Illyana returns to Russia, where she lives with her parents for some months until they are murdered by the Russian government to secure Illyana's abilities to defeat a psionic being known as the Soul Skinner. Illyana then returns to the X-Mansion to live with her brother and the other X-Men. Not long afterwards, Illyana contracts the Legacy Virus, and dies in the X-Mansion, despite all efforts to save her made by Charles Xavier and Moira MacTaggert. Colossus sacrifices himself to disperse the cure for the Legacy Virus.

Belasco eventually deposes Amanda Sefton and, after seeing Illyana reappear during "House of M" and realizing he carries a torch for her, creates a powerful spell to return her to him. The spell pulls forth the remaining essence of Illyana still held within Limbo's dimension, taking shape as Darkchilde, the semi-demonic version of Illyana corrupted and transformed by dark magic. Belasco is not satisfied with his creation, claiming that it is not the true Illyana due to lacking a soul, and banishes her to the outer parts of Limbo.
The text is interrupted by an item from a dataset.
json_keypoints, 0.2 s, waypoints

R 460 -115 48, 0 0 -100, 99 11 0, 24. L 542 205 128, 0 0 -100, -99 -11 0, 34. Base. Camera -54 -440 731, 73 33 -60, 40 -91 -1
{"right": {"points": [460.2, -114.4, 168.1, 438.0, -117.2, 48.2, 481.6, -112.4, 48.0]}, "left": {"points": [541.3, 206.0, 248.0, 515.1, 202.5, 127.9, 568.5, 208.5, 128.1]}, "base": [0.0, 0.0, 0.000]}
Illyana, now with her Darkchilde persona, discovers some of the teenage New X-Men being attacked by a horde of demons. After aiding the mutants against the demons, she uses a spell to immobilize them and steal a portion of Pixie's soul, in the hopes of creating both a bloodstone and a new Soulsword, as Illyana felt Pixie had the most innocent of souls present. Anole breaks free from Illyana's confinement and dispatches her. Pixie's soul extraction is partially successful, creating one part of a bloodstone pendant and a soul dagger. Illyana attempts to complete the process and destroy those who wished to interfere, but Rockslide thwarts her, and causes Illyana's human memories of her friends and life among the X-Men to return to her.

Illyana succumbs to her Darkchilde persona and announces her desire to create several more bloodstones to become god-like in power. She is interrupted by the arrival of Colossus, investigating Illyana's apparent return to life. A pained Illyana rejects her brother's offers of help, and sends everyone back to Earth, before reclaiming Limbo's throne and informing S'ym and N'astirh, now once more her servants, that her next move is to reclaim her soul. Motivated by her friendship with Shadowcat and love for Colossus, Illyana tries to reclaim her soul through love and teleports to the Xavier Institute, only to find it destroyed and abandoned.

Cover art for X-Infernus #1. Magik as Darkchilde. Art by David Finch.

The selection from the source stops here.